I made a box out of pieces of PCB, and after measuring, drilling, filing ... the PCB parts were ready:
After mounting most of the components, this was the intermediate result ...
The final stage was soldering it all toghether, mounting the T50-6 coil, and the resistive SWR bridge.
A back cover was made from clear plexiglass, since people will ask me over and over again "can you open the box to see what's inside? Nooooo, just look through the window! ;-)
My polyvaricon has a maximum capacity of 285 pF, so the high and low ranges would overlap.
I increased the total number of turns to 28, keeping the tap at 12 turns.
This gives a tuning range from 60m up to 10m, in two ranges. The 20m band can be tuned in the LOW and in the HIGH range.
I first did a test as a receive antenna on a Kenwood THF7E, and must say it is a nice small receive antenna. The tuned network acts as a bandpass filter in front of the receiver, which will never hurt.

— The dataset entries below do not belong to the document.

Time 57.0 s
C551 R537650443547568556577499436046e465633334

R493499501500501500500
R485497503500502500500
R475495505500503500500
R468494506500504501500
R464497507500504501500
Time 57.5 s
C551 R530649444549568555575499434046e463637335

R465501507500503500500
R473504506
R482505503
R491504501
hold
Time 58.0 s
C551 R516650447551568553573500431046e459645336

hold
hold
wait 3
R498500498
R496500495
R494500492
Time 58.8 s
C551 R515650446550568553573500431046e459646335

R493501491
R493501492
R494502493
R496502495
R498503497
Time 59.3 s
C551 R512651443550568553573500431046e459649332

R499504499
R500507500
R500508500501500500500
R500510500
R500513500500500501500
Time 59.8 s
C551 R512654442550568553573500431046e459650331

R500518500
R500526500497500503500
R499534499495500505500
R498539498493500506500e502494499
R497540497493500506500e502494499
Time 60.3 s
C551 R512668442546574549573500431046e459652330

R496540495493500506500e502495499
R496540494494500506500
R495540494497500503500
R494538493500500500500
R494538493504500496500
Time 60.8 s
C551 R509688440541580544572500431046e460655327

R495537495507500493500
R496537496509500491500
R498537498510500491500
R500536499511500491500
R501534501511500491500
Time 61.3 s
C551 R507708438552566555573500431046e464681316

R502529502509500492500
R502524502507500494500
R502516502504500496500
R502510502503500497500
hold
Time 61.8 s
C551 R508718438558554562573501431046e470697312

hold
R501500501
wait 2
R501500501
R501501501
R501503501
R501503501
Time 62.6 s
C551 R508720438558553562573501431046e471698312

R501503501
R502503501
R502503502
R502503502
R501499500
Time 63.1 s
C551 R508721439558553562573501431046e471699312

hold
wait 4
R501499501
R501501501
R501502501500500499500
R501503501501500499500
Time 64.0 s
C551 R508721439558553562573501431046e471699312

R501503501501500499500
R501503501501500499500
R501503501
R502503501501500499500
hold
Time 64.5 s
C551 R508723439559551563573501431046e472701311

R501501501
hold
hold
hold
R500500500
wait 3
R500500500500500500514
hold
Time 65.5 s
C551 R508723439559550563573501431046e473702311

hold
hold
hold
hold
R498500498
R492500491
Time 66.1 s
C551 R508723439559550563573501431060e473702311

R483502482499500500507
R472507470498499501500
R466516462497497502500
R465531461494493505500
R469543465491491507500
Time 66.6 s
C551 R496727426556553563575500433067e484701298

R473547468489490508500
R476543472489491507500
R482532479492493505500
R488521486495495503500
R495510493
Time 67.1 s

Switching in the tuning network gives a 6 dB attenuation, which is useful on the low bands (60/40m) in the evening.
But then I wanted to see if you can use this antenna to transmit ...
I set up the TinyGawant on a small magmount on a baking plate, and used the IC-705 at 5W to do some test transmissions for RBN.
I could tune the SWR to 1.0 on all bands except 15m, where I couldn't get it below 1.5
I sent a message (TEST RBN DE ON7DQ ON7DQ TEST RBN) 5 times on each band from 60m to 10m.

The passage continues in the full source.